67 The case has been conducted on the basis that proper discovery required the plaintiff to ascertain the existence of and obtain, if able to do so, relevant documents in the possession of its related corporations. Accordingly, I have not been required to examine the relationship between the plaintiff and other corporations in the Proctor & Gamble group, which I have loosely referred to as related corporations (but cf Lonrho Ltd v Shell Petroluem Company Ltd (No 2) [1980] 1 WLR 627; Linfa Pty Ltd v Citibank Ltd [1995] 1 VR 643 and Taylor v Santos Ltd (1998) 71 SASR 434.
68 I have treated the question in this case as one requiring examination of the documents discovered by the plaintiff, the verifying affidavits and certificates and the evidence of the discovery process adduced on behalf of the plaintiff.

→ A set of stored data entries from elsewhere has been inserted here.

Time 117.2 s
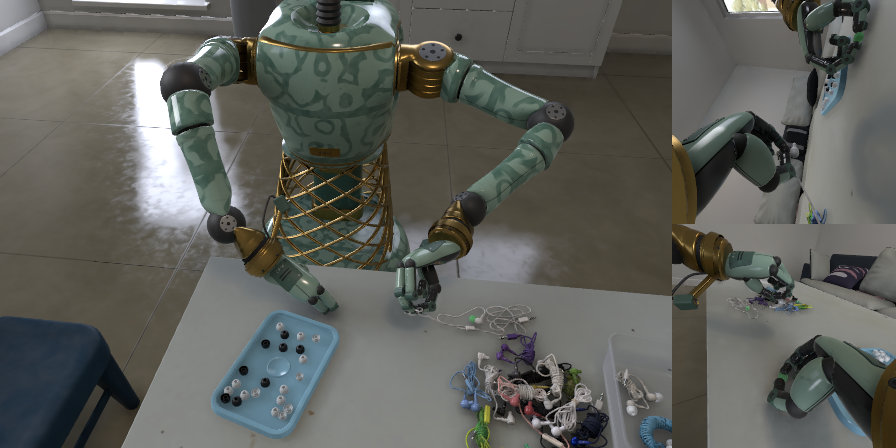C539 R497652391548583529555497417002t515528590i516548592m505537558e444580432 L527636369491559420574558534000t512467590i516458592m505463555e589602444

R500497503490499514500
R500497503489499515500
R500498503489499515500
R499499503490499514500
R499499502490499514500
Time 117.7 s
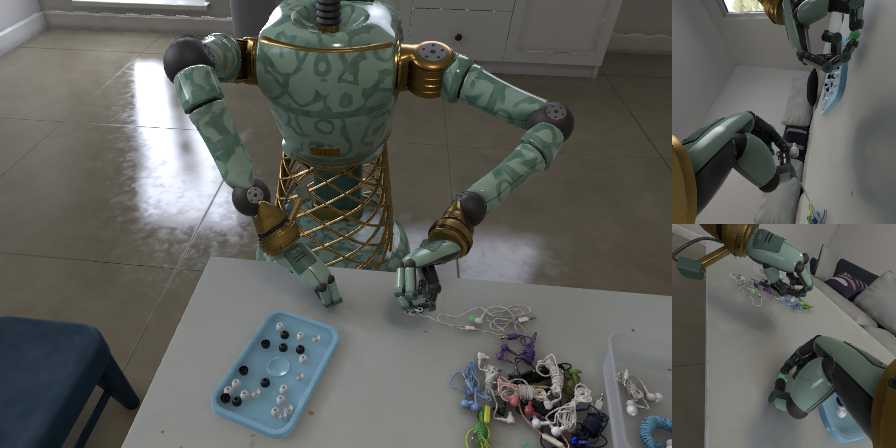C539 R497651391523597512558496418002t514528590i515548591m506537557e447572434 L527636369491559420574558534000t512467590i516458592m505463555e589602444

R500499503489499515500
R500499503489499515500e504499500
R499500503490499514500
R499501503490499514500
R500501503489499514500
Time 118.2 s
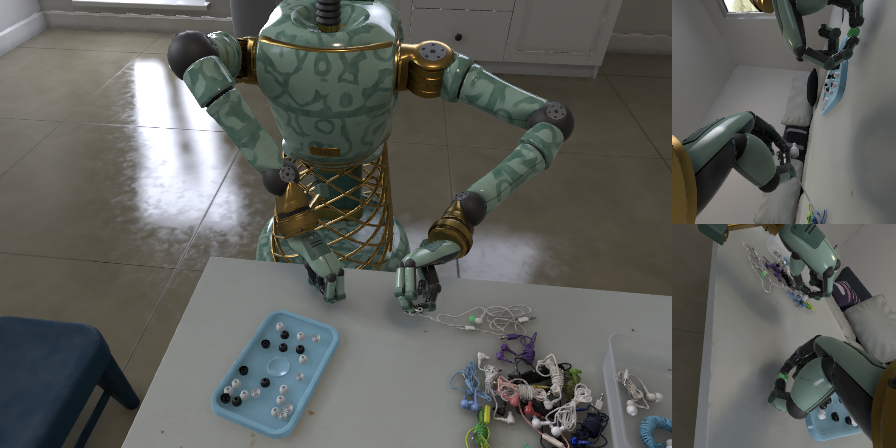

69 As to category 1 : this category is repeated for ease of reference:
"1. Frank Anastasia, Doug Bierer, Doug Anderson, Jackie Williams, Pauline Bay and John Waldmann's copies of an email from John Waldmann to Frank Anastasia dated 8 September 1999 [reference: page 4 of exhibit EJP1 to the Affidavit of Emma Jane Press sworn 14 December 2000 ("EJP1") and paragraph 4.2 of the fax from BDW dated 28 September 2000 (pages 1 to 3 of EJP1)]"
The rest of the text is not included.